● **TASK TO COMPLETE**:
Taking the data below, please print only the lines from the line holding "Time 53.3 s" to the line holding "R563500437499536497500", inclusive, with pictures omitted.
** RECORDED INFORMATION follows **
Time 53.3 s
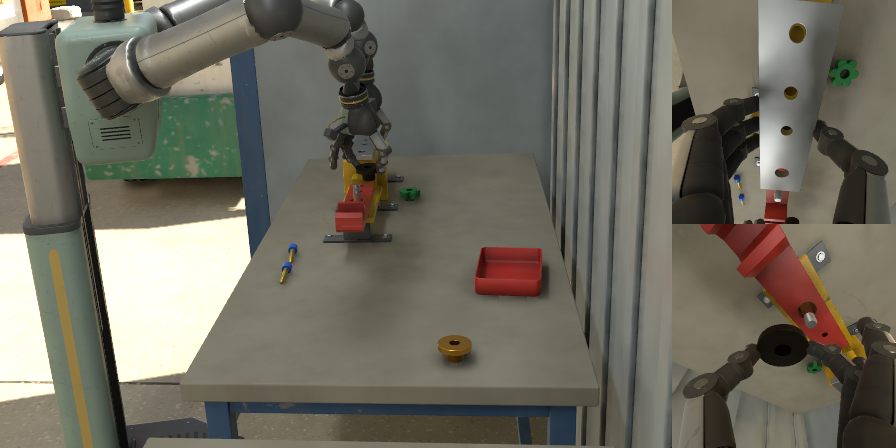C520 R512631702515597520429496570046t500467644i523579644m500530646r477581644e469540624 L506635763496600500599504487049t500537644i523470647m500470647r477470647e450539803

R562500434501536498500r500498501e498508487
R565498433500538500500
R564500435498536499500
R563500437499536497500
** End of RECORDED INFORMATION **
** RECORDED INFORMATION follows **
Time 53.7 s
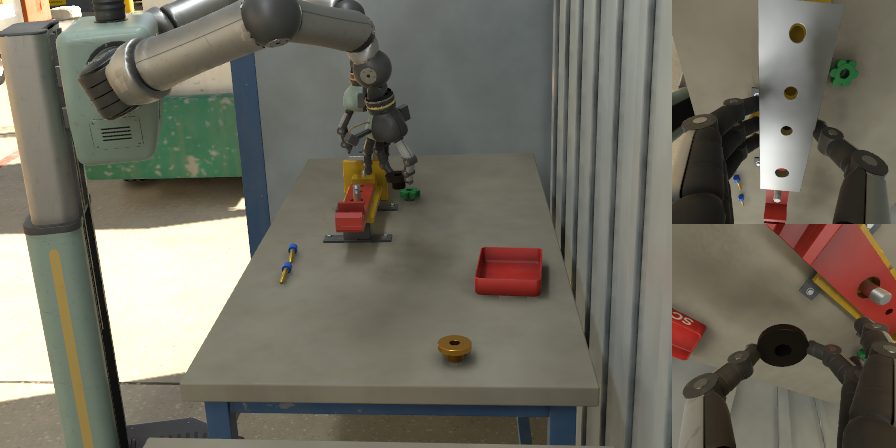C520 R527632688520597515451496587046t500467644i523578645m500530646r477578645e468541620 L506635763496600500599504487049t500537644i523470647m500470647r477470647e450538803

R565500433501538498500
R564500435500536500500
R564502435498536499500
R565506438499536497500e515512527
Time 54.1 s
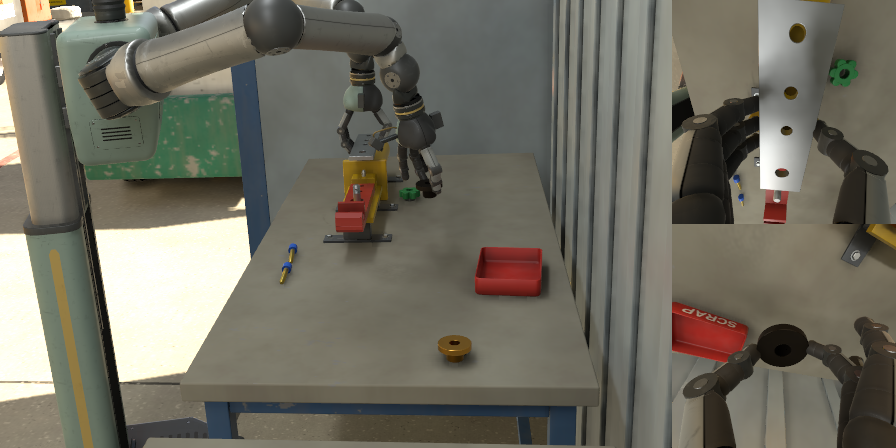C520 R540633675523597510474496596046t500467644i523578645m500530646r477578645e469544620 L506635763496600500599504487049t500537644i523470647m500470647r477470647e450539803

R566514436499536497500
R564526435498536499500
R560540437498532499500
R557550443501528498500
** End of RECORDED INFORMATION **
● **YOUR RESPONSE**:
Time 53.3 s
C520 R512631702515597520429496570046t500467644i523579644m500530646r477581644e469540624 L506635763496600500599504487049t500537644i523470647m500470647r477470647e450539803

R562500434501536498500r500498501e498508487
R565498433500538500500
R564500435498536499500
R563500437499536497500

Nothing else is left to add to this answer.